Question #1 This question examines the relationship between financial assets held privately and
aggregate investment in the U.S. economy. Plot the ratio of total financial assets of the private
domestic financial sector of the U.S. to gross private domestic investment (nominal, not real)
in the U.S. using annual data from 1946 to 2015. (Hint: Data for the numerator come from
the Z.1 database. Simply use the difference between total financial assets of the Domestic
Financial Sector and total financial assets of the Monetary Authority.)
1. How has the behavior of the computed ratio changed over time?
2. Given what youve learned about financial markets in this course so far, to what would
you attribute the changing behavior of this ratio? Explain.
Question #2 This question examines how total financial assets held in the private domestic financial sector of the U.S. are divvied up between depository institutions and non-depository
institutions. On a single graph, plot two time series. They are (1) the ratio of total financial assets held by private depository institutions to total financial assets held by the private
domestic financial sector of the U.S. and (2) the ratio of total financial assets held by nondepository institutions to total financial assets held by the private domestic financial sector
of the U.S. (Hints: The denominator of each ratio is the same variable used in the numerator of the ratio in Question #1. Also, as a short-cut, let total financial assets held by nondepository institutions be defined as total financial assets of the private domestic financial
sector less total financial assets of private depository institutions.)
1. How has the behavior of the computed ratios changed over time?
2. How does the distribution of financial assets within the domestic private financial sector inform your answer to Question #1 part 2? Explain.

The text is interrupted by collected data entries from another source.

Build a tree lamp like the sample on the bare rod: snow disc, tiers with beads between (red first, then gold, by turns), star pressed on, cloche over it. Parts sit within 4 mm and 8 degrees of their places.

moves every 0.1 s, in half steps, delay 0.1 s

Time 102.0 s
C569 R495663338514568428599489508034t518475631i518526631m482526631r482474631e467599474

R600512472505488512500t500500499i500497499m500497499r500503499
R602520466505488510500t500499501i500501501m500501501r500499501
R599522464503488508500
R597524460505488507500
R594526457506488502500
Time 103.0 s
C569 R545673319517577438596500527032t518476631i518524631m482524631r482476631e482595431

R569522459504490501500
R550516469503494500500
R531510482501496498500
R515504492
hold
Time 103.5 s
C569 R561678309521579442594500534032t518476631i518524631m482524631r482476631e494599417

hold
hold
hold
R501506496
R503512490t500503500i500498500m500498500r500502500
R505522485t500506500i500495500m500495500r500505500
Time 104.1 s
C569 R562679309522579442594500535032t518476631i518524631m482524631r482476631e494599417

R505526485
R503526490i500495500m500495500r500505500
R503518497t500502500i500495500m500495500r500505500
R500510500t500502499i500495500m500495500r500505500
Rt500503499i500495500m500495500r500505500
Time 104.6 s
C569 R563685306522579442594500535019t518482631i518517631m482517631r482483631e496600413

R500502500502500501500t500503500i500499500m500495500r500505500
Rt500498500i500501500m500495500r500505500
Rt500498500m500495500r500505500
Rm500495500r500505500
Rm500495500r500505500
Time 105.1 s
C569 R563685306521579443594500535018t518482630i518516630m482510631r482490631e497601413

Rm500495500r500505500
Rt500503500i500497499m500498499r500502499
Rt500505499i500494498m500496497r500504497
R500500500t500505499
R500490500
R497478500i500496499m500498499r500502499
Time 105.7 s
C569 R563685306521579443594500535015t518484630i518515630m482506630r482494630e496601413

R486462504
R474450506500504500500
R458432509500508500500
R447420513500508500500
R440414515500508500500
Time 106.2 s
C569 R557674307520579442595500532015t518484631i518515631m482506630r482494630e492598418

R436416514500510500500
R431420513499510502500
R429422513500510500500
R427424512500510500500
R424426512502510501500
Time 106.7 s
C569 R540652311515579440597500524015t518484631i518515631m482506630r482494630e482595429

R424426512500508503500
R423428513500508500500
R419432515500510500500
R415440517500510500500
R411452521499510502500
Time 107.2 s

Question #3 This question examines how the concentration of assets in each of the categories of
financial institutions studied in chapters 2-6 have evolved over time. On a single graph, plot
five time series. These five series correspond to the five chapters 2-6. Each series is a ratio
expressing the sum of total financial assets held by the institutions studied in a given chapter
divided by total financial assets of the private domestic financial sector. For instance, the first
series corresponds to chapter 2 and is total financial assets held by depository institutions
2

relative to the private domestic financial sector. The second series corresponds to chapter
3 and is total financial held by finance companies relative to the private domestic financial
sector. And so forth.
1. Describe what you observe about the evolution of these five ratios.
2. How has the distribution of total financial assets held by the institutions studied in
chapters 3-6 specifically evolved over time?